APRA has announced changes to policy contract terms which mean that from 1 October 2021:
- benefits are capped at 90% of earnings at the time of claim for six months, and 70% after the 6 month period.
- indexation at the level of CPI is permitted.
- where income at risk excludes superannuation, SGC can be paid in addition to the 90%/70% cap otherwise the cap applies to income inclusive of SGC super.
- there is no cap on monthly benefits.
4. Limiting the way in which ‘income at the time of claim’ is defined
Previously, for agreed value policies, the monthly benefit was based on the agreed value at the time of policy commencement. Moving forward, income at the time of claim will be based on your actual earnings, not agreed earnings.
For policyholders with stable incomes, pre-disability income is to be based upon income at risk at the time of claim or within the last 12 months. For those with variable incomes, income risk is to be based on average annual earnings over a period of time appropriate for the occupation of the policyholder and reflective of future earnings lost as a result of the disability. It seems that the flexibility would cover people on maternity or unpaid parental leave.

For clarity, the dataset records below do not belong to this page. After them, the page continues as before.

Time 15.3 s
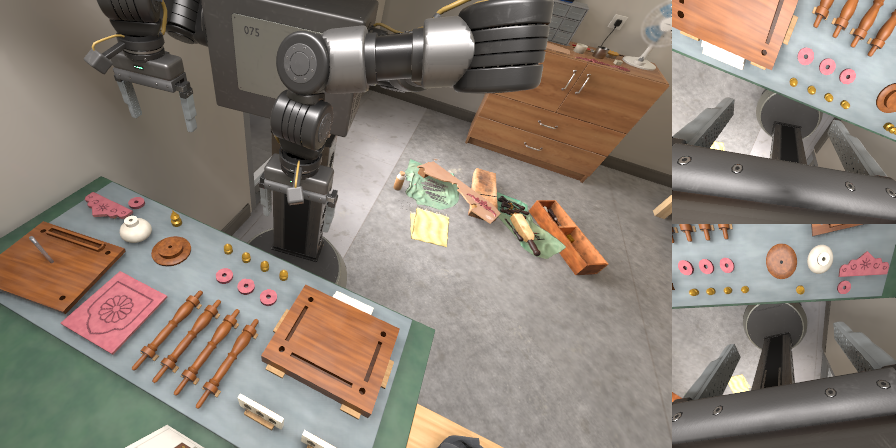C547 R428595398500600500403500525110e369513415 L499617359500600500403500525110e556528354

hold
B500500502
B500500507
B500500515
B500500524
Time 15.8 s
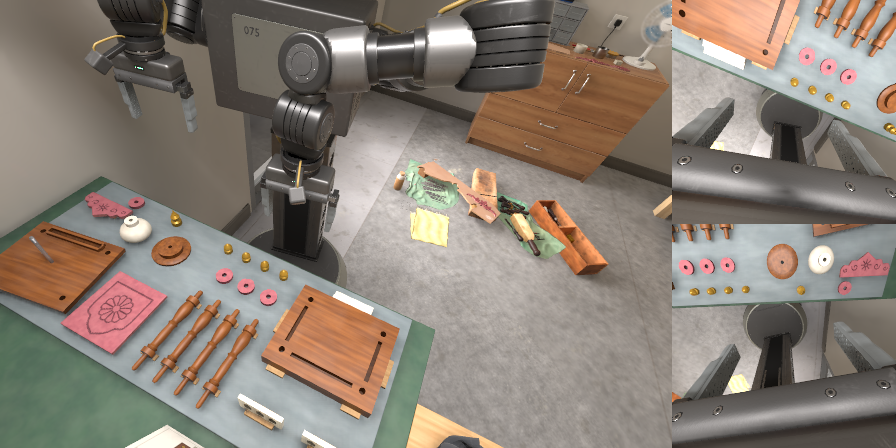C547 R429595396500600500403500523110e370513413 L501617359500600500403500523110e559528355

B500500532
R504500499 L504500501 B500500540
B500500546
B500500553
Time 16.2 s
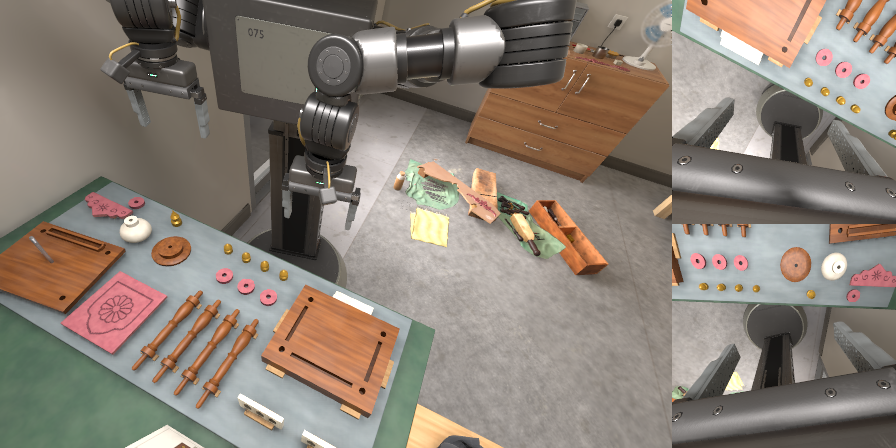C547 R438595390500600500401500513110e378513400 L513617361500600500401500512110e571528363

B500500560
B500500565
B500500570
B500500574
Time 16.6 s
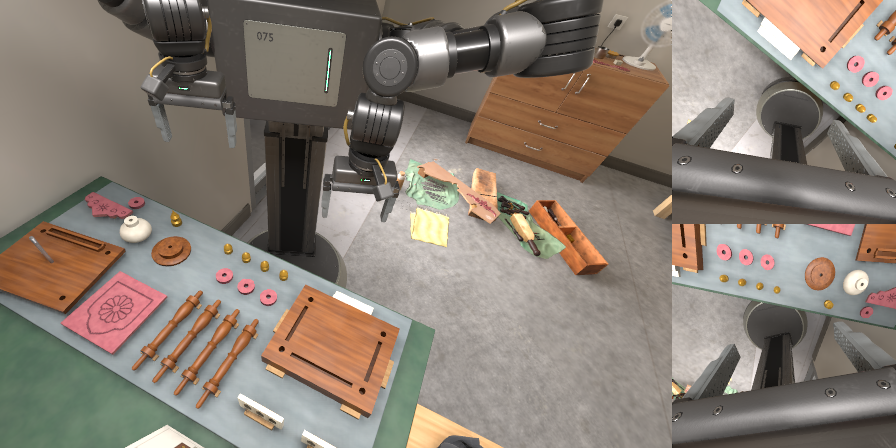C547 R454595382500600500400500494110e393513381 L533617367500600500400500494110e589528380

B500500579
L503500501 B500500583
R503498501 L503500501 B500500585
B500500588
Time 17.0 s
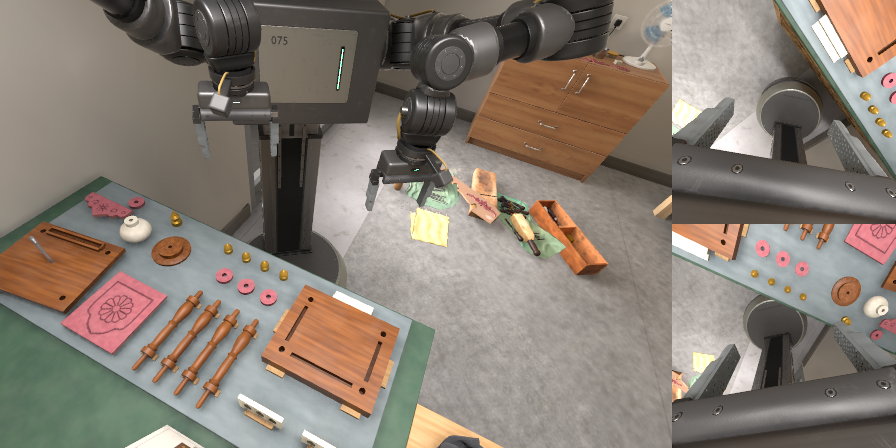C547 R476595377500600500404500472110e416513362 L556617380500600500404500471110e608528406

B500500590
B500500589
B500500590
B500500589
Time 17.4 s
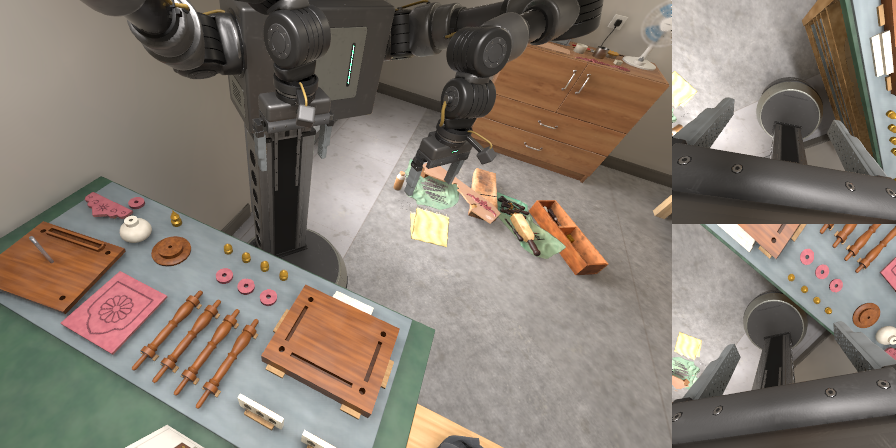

5. The risk associated with long-term benefit periods (such as to age 65) is effectively managed and controlled by insurers.
For policies with long benefit periods, APRA requires stricter disability definitions. Previously, this was defined as being unable to perform your ‘normal job’. The expectation from 1 October 2021is that a more explicit definition of disability is established as some policyholders may be able to return to employment even though it may not come under the definition of your ‘normal job’. APRA aims to reduce the number of claimants who may be able to return to some paid employment but are not as they qualify for a monthly benefit under their agreed policy. This also presents some concern that policyholders could be forced to return to work before they are ready under stricter disability definitions.
What does this mean for existing and prospective policyholders?
Existing Policyholders are not impacted by these changes. The terms of their current policies will stay as agreed at the signing of the policy.
Prospective Policyholders should consider putting income protection in place prior to 1 October 2021 to ensure their policy falls under the current (more generous) arrangements.
As a result of these changes, we recommend that anyone considering putting income protection insurance in place consider getting appropriate cover sooner rather than later. The key benefits include:
- Protection of your most valuable asset, your ability to earn an income.
- Income protection cover is tax-deductible, which will effectively reduce the total cost of protection.
- Your policy can also provide benefits if you are injured and unable to work for short periods providing upfront payments for injuries such as broken bones or if you are diagnosed with a disease or cancer.